Sunday, February 15, 2015

Spinlocks and lock hash...

Spinlock - just the name sounds like something meaningful and powerful in SQL Server. "Spinlock contention" - if you could dig into issues like that, surely you'd be a god among geeks in the SQL Server world, right?

What is a spinlock? And how does it apply to you? Further - when should you care?

 The Too Long/Didn't Read Synopsis: Spinlocks can be a cause of contention, but it's actually relatively rare - before spinlock contention is clearly an issue, you have a lot of other possibilities to eliminate.

But I have observed some worrisome LOCK_HASH spinlock cases that suggested that it might be wise to dig into locking behavior if you see a lot of heavy activity on the Lock_Hash spinlock, either through KB 2926217 if you have lots of database locks, or by reviewing overall locking if you have large numbers (thousands and thousands) of individual locks of any type. Caveat emptor, test prior to use in production, package sold by weight, not volume, and contents may have settled....

And on to the body of the post:

I'm going be be forthright with you. I know about programming. For many years, I knew that the big bucks went to developers, and I wanted to be one of them. Alas, I majored in mathematics, not Computer Science. And where I went to school, Pascal was viewed as an up and coming language, and sure, while K&R floated around, that wasn't going to get me anywhere (it got some people places - but not me. Wrong kind of learning for me). I later studied Java and C++, but I kept missing some key that let me go from being able to read a lot of source code to being able to write good applications, even simple ones.

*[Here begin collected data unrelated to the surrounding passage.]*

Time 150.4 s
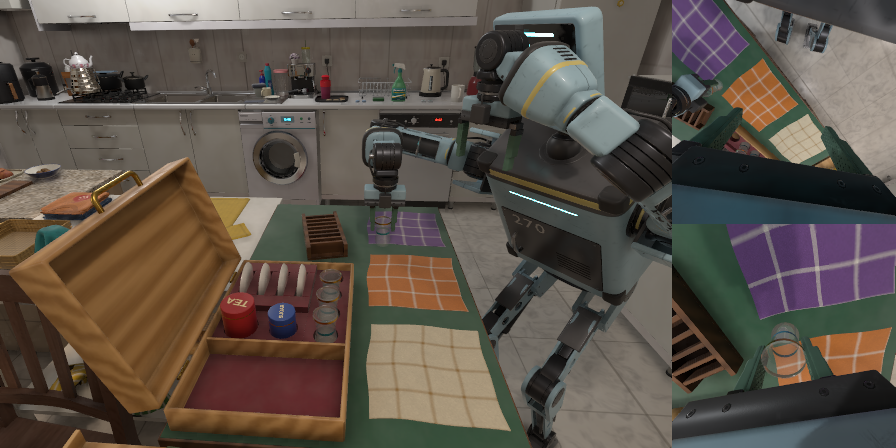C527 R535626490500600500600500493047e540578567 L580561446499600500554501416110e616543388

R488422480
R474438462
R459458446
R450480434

I know about programming - but I'm not a programmer. I can't actually tell you, with certainty, what a spinlock "is". But, as we all know, the best way to gather information on the internet is not to ask a question... it's to post something wrong. And I know what I have to post is probably at least 80% right, so let's take a whack at it, and see who helps me update this blog post!

Key thing about a spinlock is this: it's pure-D user mode. Moving between User Mode and System Mode is expensive - it's not a context switch, by the way, that's something else - so if you can use a spinlock to check for contention on a resource, you can avoid hitting system mode.

"Check for contention?" Okay, let's back up. You know in a multiprocessor system, you have to have isolation. Only one thing can change something at the same time. And you generally don't want anyone even reading something while it's being changed, or you have problems - e.g., a race condition (depending on who wins the race, you get a different value, right? but we generally want consistency).

A spinlock is a way of isolating a resource. And as near as I can tell, it goes like this: suppose you check something that's commonly used, but used for a very short time. So: if you can't have it this very instant, the odds are you can have it if you wait just a tiny bit longer. You'll probably get it faster than the OS can tell you to "sleep" and wake you up when it's available. So, a spinlock plays kid-in-the-back-seat, only instead of "are we there yet?... are we there yet?" it asks "can I have it now? Can I have it now?" over and over.

That's a greatly simplified version, of course. The spinlock request starts with a request for access; if it gets it, great! If not, it's a "collision". The spinlock request then runs a looping procedure (thus, the "spin") and then requests access. If it gets it, great. If it doesn't, it keeps spinning and requesting for a bit, and then it "backs off" - and here's where it goes to sleep.

One of the ways SQL Server maintains great scalability is by staying in User Mode almost exclusively, and using cooperative multitasking - tasks voluntarily yield on the CPU, to let other tasks have a turn, knowing full well that the other tasks will (probably - almost certainly) yield in turn.

(What is scalability? Well - let's say you have 4 CPUs running at 20% and processing a thousand tasks a second. If you throw two thousand tasks a second, and CPU goes up to 45-50%, you have a scalable system. If you jump to 80% - you probably don't. This is super, super simplified, of course, and it assumes that only CPU matters. But the idea of scalability is, your system grows in a relatively stable way - double capacity means a bit more than double resources. (Obviously, it might mean exactly double the resources, but that's far too clean for most real-world systems, which is why I suggest 2x transactions = a bit more than 2x CPU.))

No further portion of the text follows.